A Star is born on June 18!
Wednesday, June 13th, 2007A star is born on June 18!
By Earvin Charles B. Cabalquinto
Few days from now, to be exact on june 18, I’ll be turning 25! If I’m destined to die at age 50, this is my mid-life age which according to traditions, I should be celebrating my special day with a color motif of silver! And I thought, it should not just be the ordinary color silver, but rather, it should be metallic and striking to best represent the happiness and state of nirvana I’m having right now amidst all the obstacles I have surpassed for the past year!
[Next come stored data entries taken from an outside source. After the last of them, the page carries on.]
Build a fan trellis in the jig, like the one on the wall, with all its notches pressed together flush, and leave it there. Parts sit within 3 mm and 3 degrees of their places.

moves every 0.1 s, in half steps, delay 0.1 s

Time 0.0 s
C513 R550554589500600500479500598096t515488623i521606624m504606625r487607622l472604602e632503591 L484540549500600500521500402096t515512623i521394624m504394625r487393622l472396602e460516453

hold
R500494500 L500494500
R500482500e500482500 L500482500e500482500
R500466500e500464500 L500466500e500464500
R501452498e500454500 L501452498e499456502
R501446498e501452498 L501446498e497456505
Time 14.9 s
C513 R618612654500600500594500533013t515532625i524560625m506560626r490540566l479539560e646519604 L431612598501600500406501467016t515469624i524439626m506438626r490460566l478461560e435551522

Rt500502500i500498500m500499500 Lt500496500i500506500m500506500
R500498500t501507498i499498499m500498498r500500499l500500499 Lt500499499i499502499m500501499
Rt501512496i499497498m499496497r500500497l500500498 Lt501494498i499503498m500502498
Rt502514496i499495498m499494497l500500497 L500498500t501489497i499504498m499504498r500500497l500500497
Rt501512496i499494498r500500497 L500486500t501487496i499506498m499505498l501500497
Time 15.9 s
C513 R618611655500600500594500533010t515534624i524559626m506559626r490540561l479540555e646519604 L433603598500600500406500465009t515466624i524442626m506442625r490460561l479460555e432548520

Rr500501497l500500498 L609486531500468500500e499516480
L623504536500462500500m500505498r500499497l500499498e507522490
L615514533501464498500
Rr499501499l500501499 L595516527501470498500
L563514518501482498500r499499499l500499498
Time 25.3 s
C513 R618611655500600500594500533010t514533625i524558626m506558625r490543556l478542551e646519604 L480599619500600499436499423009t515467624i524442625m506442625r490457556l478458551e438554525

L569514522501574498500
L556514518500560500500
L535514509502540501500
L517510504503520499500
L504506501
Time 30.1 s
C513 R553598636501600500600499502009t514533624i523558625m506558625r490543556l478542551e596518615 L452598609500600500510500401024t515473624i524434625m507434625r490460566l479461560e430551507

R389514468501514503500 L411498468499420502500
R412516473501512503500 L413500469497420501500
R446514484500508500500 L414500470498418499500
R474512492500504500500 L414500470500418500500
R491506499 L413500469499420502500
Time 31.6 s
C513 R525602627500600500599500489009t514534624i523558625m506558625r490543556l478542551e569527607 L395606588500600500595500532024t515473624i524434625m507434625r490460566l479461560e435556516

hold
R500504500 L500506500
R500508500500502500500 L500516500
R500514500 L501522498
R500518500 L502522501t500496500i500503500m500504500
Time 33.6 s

But since I’m not a believer of such tradition and I really deviate from the norms, I would like to celebrate my special day not only tied in the color motif but more importantly in a very extraordinary, unforgettable and quirky way! And how would that be? Well, I’m still on the verge of mapping it out! But for now, reflecting on the year that has passed and with the dawning of a new self, now that I’m turning 25, well, let me share the bits and pieces of my life that I’m really thankful, grateful and blessed about;
- First, I’m very grateful having my ever supportive and encouraging family around me. They are my joys, my happiness and my source of inspiration that keeps me going and striving to be best that I can be. Moreover, they mold me who I am right now – god fearing, principled and very human. My existence in this world would not be complete without them, for they are the wind beneath my wings. Soar high Earvs!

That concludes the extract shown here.